What you can do if you don't have much means or any control over your ventilation system is you can get one of those box fans, those big electric fans, that cost you next to nothing to plug into the wall. And you can buy a few of these HEPA filters at the hardware store and you can tape them together in a box and put the fan on top, and you can create your own poor man's air filter. In other words, you have a fan that's sucking air through those filters and blowing it out the top.
So people have been able to create this and it might cost $25 or $50, but if you have absolutely no other way, you can put this in your room and you can filter the air. And it still might smell like something's burning, but you can be reassured that at least the health effects from that particle pollution are substantially reduced.
Warner: What about times of day? So when I think about ozone, for instance, I think of that soup, that chemical soup, cooking throughout the day as the sun has intensified and being worse in those hours when I'm told not to gas up my car, for instance. Is that generally true that late nights and early mornings are a little safer for us?
Dr. Beuther: It's absolutely true, and we see the air quality improve dramatically first thing in the morning and later in the evening. If you're healthy, you could probably get a little short exercise in, early in the morning, and be fine. I think the issue becomes vulnerable patients might even not be able to do that. Not everyone can exercise at those times, but personally, from my perspective, we also want to avoid strenuous exertion in this heat. Let's not forget that we're also getting record heat this week, and the middle of the day is not a great time to exercise in terms of how you feel or even the safety, even if we ignore the air pollution. So I think there are plenty of reasons to avoid the middle of the day, not just the air quality.
Warner: What questions loom still about the health effects of wildfire?
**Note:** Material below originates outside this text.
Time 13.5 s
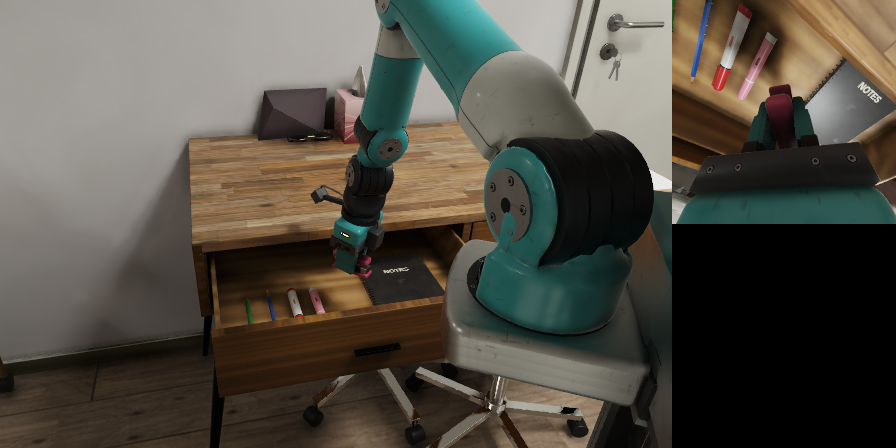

Dr. Beuther: I think we still don't fully know, and we're still learning about all of the ways, and more specifically, how this affects us. So some of the research you mentioned where we're finding particles get into the circulation and they cross the blood-brain barrier. That's just the initial kind of opening of, "Oh, shoot, maybe this affects the central nervous system." And then the next question is how, and then what do we do about it? So I think there's more and more biology, basic science, to try to understand this. And so there's a lot of active research, many institutions, including National Jewish, looking at, well, how actually does this happen? Because we learn more specifically, how does the immune system try to react to that injury?
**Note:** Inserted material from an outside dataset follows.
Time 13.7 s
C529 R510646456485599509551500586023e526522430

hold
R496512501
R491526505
Warner: Right. Is there something you could do to address that reaction perhaps? That inflammatory response?
Dr. Beuther: Exactly.
Warner: But what an interesting thing to say. Our own human actions are making the climate worse. Let's come up with a drug that neutralizes a pretty natural response to this environmental reality.
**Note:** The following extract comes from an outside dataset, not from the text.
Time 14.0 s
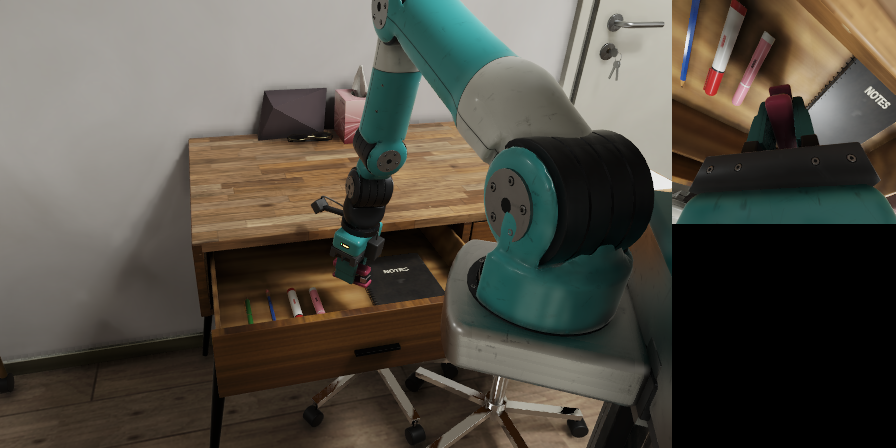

Dr. Beuther: Yeah, it seems crazy. We know what we need to do from a population or a community standpoint, so why are we wasting our time on this? But those are difficult problems to solve, and as difficult as it is to understand the human body, we might be closer to figuring out how to block some of the deleterious effects of climate change sooner than fixing the climate.
Even if we had the perfect prescription for the climate, it's going to take years or decades to get that back under control. So we're going to have to deal with this and we can be on more than one track.